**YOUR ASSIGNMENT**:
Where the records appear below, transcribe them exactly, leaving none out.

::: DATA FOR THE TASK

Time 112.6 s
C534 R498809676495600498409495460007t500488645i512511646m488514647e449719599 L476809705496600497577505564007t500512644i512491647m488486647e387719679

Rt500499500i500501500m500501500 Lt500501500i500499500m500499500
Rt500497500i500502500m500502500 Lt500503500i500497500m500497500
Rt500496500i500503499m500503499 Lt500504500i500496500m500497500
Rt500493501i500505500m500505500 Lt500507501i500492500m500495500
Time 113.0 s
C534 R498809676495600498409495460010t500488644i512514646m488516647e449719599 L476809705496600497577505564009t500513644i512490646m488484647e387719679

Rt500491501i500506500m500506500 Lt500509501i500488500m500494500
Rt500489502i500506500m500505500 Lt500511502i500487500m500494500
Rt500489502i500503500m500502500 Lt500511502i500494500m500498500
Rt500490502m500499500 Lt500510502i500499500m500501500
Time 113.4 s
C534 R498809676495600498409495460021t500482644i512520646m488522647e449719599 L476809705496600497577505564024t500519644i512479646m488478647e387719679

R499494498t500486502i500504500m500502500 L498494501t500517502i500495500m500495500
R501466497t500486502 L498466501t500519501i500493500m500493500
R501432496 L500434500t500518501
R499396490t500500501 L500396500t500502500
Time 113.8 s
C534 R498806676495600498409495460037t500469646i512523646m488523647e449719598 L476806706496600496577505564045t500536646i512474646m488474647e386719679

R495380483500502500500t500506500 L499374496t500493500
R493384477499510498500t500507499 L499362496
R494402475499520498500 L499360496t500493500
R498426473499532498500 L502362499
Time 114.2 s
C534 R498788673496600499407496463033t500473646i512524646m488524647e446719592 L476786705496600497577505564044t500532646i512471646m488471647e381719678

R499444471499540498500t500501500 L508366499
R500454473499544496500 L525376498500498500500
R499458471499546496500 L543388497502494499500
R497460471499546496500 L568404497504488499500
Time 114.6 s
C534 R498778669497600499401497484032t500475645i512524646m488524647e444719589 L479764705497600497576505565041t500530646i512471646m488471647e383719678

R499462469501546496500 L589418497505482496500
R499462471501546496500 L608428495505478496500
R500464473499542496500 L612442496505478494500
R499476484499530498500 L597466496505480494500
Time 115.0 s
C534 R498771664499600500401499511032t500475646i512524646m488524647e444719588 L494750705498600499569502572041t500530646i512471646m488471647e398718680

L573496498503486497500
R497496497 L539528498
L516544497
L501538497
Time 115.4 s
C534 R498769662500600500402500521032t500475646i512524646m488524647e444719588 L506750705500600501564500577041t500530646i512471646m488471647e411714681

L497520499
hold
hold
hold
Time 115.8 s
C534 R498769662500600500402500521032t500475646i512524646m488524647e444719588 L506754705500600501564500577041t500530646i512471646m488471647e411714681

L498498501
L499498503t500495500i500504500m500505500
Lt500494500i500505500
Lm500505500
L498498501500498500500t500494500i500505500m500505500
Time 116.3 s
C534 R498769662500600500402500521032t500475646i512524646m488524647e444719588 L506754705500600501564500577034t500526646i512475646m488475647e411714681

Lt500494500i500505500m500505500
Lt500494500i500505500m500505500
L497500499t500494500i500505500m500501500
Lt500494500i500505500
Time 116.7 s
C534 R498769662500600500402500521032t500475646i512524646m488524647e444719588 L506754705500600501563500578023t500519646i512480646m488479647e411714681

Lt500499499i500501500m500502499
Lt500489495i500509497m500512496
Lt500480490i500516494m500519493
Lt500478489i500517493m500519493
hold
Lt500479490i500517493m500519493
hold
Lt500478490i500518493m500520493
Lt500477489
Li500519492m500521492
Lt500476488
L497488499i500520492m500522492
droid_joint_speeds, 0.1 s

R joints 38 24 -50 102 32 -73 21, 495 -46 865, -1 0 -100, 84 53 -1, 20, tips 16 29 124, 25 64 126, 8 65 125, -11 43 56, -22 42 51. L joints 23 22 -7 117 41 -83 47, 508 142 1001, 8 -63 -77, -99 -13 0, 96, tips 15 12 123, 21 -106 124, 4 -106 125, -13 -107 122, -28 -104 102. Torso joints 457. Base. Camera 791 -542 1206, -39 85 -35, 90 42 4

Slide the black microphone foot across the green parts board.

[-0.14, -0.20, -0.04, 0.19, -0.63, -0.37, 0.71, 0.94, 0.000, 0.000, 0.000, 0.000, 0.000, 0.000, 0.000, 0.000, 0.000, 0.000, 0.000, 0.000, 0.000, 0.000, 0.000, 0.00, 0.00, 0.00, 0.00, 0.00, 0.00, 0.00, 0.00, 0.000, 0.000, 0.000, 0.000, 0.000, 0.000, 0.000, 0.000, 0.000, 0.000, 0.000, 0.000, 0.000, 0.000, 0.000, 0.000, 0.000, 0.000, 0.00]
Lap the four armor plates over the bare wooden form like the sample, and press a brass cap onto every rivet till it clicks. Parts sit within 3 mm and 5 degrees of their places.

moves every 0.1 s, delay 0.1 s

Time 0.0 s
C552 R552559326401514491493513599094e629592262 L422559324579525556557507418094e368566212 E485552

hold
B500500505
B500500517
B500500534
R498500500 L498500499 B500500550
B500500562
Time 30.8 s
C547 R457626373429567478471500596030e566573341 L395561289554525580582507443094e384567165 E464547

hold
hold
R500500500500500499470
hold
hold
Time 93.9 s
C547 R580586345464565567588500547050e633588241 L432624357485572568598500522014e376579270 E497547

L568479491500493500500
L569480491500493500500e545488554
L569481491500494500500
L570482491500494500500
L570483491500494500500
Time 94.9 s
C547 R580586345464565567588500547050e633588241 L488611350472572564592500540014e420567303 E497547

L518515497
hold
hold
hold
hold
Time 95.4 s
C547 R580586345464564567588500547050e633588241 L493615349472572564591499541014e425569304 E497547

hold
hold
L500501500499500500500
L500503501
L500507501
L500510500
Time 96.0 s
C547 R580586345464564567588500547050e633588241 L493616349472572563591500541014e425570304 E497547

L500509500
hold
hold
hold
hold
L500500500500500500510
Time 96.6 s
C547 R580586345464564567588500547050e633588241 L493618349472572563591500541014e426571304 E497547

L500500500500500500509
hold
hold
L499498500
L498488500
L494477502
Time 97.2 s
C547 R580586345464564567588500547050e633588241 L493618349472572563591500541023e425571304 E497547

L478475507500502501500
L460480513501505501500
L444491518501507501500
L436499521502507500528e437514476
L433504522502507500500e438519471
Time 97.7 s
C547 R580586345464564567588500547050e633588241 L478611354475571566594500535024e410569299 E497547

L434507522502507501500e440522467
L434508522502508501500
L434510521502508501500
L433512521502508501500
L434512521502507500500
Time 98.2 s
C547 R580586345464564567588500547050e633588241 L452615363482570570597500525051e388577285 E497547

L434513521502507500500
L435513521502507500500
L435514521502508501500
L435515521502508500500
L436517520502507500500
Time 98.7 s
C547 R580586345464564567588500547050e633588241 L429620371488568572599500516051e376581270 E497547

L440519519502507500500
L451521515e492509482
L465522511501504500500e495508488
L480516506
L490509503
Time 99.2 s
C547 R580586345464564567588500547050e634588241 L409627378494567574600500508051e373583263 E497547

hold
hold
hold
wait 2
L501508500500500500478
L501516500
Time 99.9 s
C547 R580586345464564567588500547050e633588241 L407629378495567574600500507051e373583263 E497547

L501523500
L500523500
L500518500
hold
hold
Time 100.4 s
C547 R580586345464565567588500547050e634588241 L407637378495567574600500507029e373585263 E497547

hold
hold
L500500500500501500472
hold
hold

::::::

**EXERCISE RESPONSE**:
Time 112.6 s
C534 R498809676495600498409495460007t500488645i512511646m488514647e449719599 L476809705496600497577505564007t500512644i512491647m488486647e387719679

Rt500499500i500501500m500501500 Lt500501500i500499500m500499500
Rt500497500i500502500m500502500 Lt500503500i500497500m500497500
Rt500496500i500503499m500503499 Lt500504500i500496500m500497500
Rt500493501i500505500m500505500 Lt500507501i500492500m500495500
Time 113.0 s
C534 R498809676495600498409495460010t500488644i512514646m488516647e449719599 L476809705496600497577505564009t500513644i512490646m488484647e387719679

Rt500491501i500506500m500506500 Lt500509501i500488500m500494500
Rt500489502i500506500m500505500 Lt500511502i500487500m500494500
Rt500489502i500503500m500502500 Lt500511502i500494500m500498500
Rt500490502m500499500 Lt500510502i500499500m500501500
Time 113.4 s
C534 R498809676495600498409495460021t500482644i512520646m488522647e449719599 L476809705496600497577505564024t500519644i512479646m488478647e387719679

R499494498t500486502i500504500m500502500 L498494501t500517502i500495500m500495500
R501466497t500486502 L498466501t500519501i500493500m500493500
R501432496 L500434500t500518501
R499396490t500500501 L500396500t500502500
Time 113.8 s
C534 R498806676495600498409495460037t500469646i512523646m488523647e449719598 L476806706496600496577505564045t500536646i512474646m488474647e386719679

R495380483500502500500t500506500 L499374496t500493500
R493384477499510498500t500507499 L499362496
R494402475499520498500 L499360496t500493500
R498426473499532498500 L502362499
Time 114.2 s
C534 R498788673496600499407496463033t500473646i512524646m488524647e446719592 L476786705496600497577505564044t500532646i512471646m488471647e381719678

R499444471499540498500t500501500 L508366499
R500454473499544496500 L525376498500498500500
R499458471499546496500 L543388497502494499500
R497460471499546496500 L568404497504488499500
Time 114.6 s
C534 R498778669497600499401497484032t500475645i512524646m488524647e444719589 L479764705497600497576505565041t500530646i512471646m488471647e383719678

R499462469501546496500 L589418497505482496500
R499462471501546496500 L608428495505478496500
R500464473499542496500 L612442496505478494500
R499476484499530498500 L597466496505480494500
Time 115.0 s
C534 R498771664499600500401499511032t500475646i512524646m488524647e444719588 L494750705498600499569502572041t500530646i512471646m488471647e398718680

L573496498503486497500
R497496497 L539528498
L516544497
L501538497
Time 115.4 s
C534 R498769662500600500402500521032t500475646i512524646m488524647e444719588 L506750705500600501564500577041t500530646i512471646m488471647e411714681

L497520499
hold
hold
hold
Time 115.8 s
C534 R498769662500600500402500521032t500475646i512524646m488524647e444719588 L506754705500600501564500577041t500530646i512471646m488471647e411714681

L498498501
L499498503t500495500i500504500m500505500
Lt500494500i500505500
Lm500505500
L498498501500498500500t500494500i500505500m500505500
Time 116.3 s
C534 R498769662500600500402500521032t500475646i512524646m488524647e444719588 L506754705500600501564500577034t500526646i512475646m488475647e411714681

Lt500494500i500505500m500505500
Lt500494500i500505500m500505500
L497500499t500494500i500505500m500501500
Lt500494500i500505500
Time 116.7 s
C534 R498769662500600500402500521032t500475646i512524646m488524647e444719588 L506754705500600501563500578023t500519646i512480646m488479647e411714681

Lt500499499i500501500m500502499
Lt500489495i500509497m500512496
Lt500480490i500516494m500519493
Lt500478489i500517493m500519493
hold
Lt500479490i500517493m500519493
hold
Lt500478490i500518493m500520493
Lt500477489
Li500519492m500521492
Lt500476488
L497488499i500520492m500522492
droid_joint_speeds, 0.1 s

R joints 38 24 -50 102 32 -73 21, 495 -46 865, -1 0 -100, 84 53 -1, 20, tips 16 29 124, 25 64 126, 8 65 125, -11 43 56, -22 42 51. L joints 23 22 -7 117 41 -83 47, 508 142 1001, 8 -63 -77, -99 -13 0, 96, tips 15 12 123, 21 -106 124, 4 -106 125, -13 -107 122, -28 -104 102. Torso joints 457. Base. Camera 791 -542 1206, -39 85 -35, 90 42 4

Slide the black microphone foot across the green parts board.

[-0.14, -0.20, -0.04, 0.19, -0.63, -0.37, 0.71, 0.94, 0.000, 0.000, 0.000, 0.000, 0.000, 0.000, 0.000, 0.000, 0.000, 0.000, 0.000, 0.000, 0.000, 0.000, 0.000, 0.00, 0.00, 0.00, 0.00, 0.00, 0.00, 0.00, 0.00, 0.000, 0.000, 0.000, 0.000, 0.000, 0.000, 0.000, 0.000, 0.000, 0.000, 0.000, 0.000, 0.000, 0.000, 0.000, 0.000, 0.000, 0.000, 0.00]
Lap the four armor plates over the bare wooden form like the sample, and press a brass cap onto every rivet till it clicks. Parts sit within 3 mm and 5 degrees of their places.

moves every 0.1 s, delay 0.1 s

Time 0.0 s
C552 R552559326401514491493513599094e629592262 L422559324579525556557507418094e368566212 E485552

hold
B500500505
B500500517
B500500534
R498500500 L498500499 B500500550
B500500562
Time 30.8 s
C547 R457626373429567478471500596030e566573341 L395561289554525580582507443094e384567165 E464547

hold
hold
R500500500500500499470
hold
hold
Time 93.9 s
C547 R580586345464565567588500547050e633588241 L432624357485572568598500522014e376579270 E497547

L568479491500493500500
L569480491500493500500e545488554
L569481491500494500500
L570482491500494500500
L570483491500494500500
Time 94.9 s
C547 R580586345464565567588500547050e633588241 L488611350472572564592500540014e420567303 E497547

L518515497
hold
hold
hold
hold
Time 95.4 s
C547 R580586345464564567588500547050e633588241 L493615349472572564591499541014e425569304 E497547

hold
hold
L500501500499500500500
L500503501
L500507501
L500510500
Time 96.0 s
C547 R580586345464564567588500547050e633588241 L493616349472572563591500541014e425570304 E497547

L500509500
hold
hold
hold
hold
L500500500500500500510
Time 96.6 s
C547 R580586345464564567588500547050e633588241 L493618349472572563591500541014e426571304 E497547

L500500500500500500509
hold
hold
L499498500
L498488500
L494477502
Time 97.2 s
C547 R580586345464564567588500547050e633588241 L493618349472572563591500541023e425571304 E497547

L478475507500502501500
L460480513501505501500
L444491518501507501500
L436499521502507500528e437514476
L433504522502507500500e438519471
Time 97.7 s
C547 R580586345464564567588500547050e633588241 L478611354475571566594500535024e410569299 E497547

L434507522502507501500e440522467
L434508522502508501500
L434510521502508501500
L433512521502508501500
L434512521502507500500
Time 98.2 s
C547 R580586345464564567588500547050e633588241 L452615363482570570597500525051e388577285 E497547

L434513521502507500500
L435513521502507500500
L435514521502508501500
L435515521502508500500
L436517520502507500500
Time 98.7 s
C547 R580586345464564567588500547050e633588241 L429620371488568572599500516051e376581270 E497547

L440519519502507500500
L451521515e492509482
L465522511501504500500e495508488
L480516506
L490509503
Time 99.2 s
C547 R580586345464564567588500547050e634588241 L409627378494567574600500508051e373583263 E497547

hold
hold
hold
wait 2
L501508500500500500478
L501516500
Time 99.9 s
C547 R580586345464564567588500547050e633588241 L407629378495567574600500507051e373583263 E497547

L501523500
L500523500
L500518500
hold
hold
Time 100.4 s
C547 R580586345464565567588500547050e634588241 L407637378495567574600500507029e373585263 E497547

hold
hold
L500500500500501500472
hold
hold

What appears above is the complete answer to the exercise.